Manganese Peroxidase-Catalyzed Treatment of Aqueous Chlorophenols

Abstract

Chlorophenols (CPs) are recalcitrant priority pollutants commonly detected in industrial effluents due to their widespread use in agrochemical, pharmaceutical, and materials manufacturing. Their persistence, toxicity, and resistance to conventional biological treatment necessitate the development of sustainable remediation strategies. This study evaluates the feasibility of manganese peroxidase- (MnP)-catalyzed treatment for the removal of aqueous 2-chlorophenol (2-CP), 3-chlorophenol (3-CP), 4-chlorophenol (4-CP), and 2,4-dichlorophenol (2,4-DCP) under ambient conditions.
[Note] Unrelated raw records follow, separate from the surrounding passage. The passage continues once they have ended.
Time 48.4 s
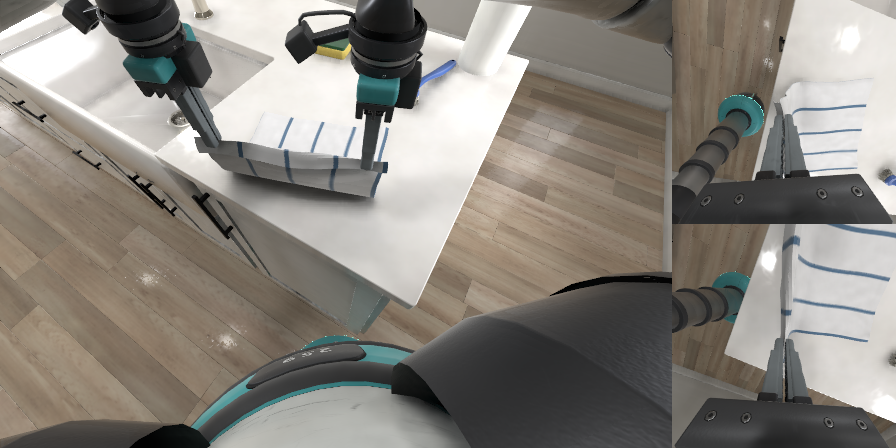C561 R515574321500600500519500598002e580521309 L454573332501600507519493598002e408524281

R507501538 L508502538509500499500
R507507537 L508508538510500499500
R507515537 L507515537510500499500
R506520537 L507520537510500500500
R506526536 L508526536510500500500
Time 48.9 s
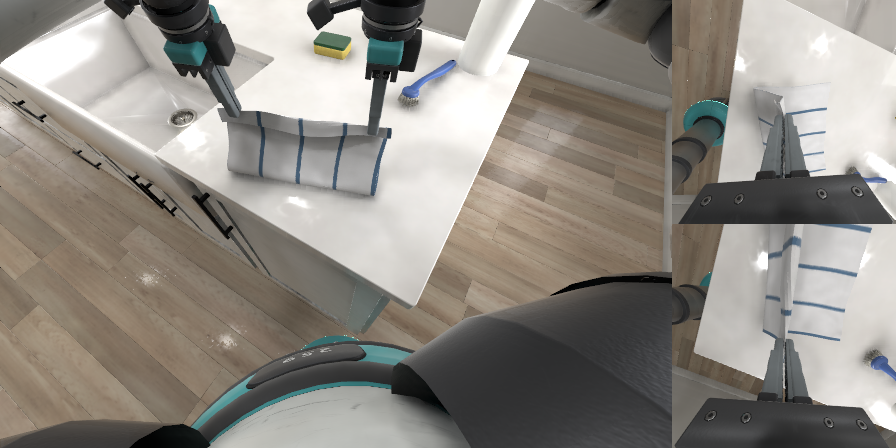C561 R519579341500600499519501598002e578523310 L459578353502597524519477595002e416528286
Batch reactions were conducted at pH 4.5 in the presence of Mn(II) and hydrogen peroxide, with systematic optimization of enzyme activity and oxidant addition strategy. Stepwise addition of H2O2 was found to preserve catalytic activity and significantly enhance substrate removal compared to single-aliquot addition. Under optimized conditions, removal efficiencies ≥90% were achieved for 2-CP, 4-CP, and 2,4-DCP within 60 minutes, whereas 3-CP exhibited markedly lower efficiency. First-order kinetic analysis confirmed compound-dependent initial conversion rates. Liquid chromatography–high resolution mass spectrometry revealed the formation of higher-order oligomers (up to decamers), supporting a radical-mediated oligomerization–precipitation pathway accompanied by partial dechlorination. These findings demonstrate that MnP, via product of heterologous expression in corn, can effectively transform chlorophenols into readily separated insoluble polymeric products, offering an environmentally compatible and potentially cost-effective alternative to conventional physicochemical treatment methods for chlorophenol contaminated wastewater.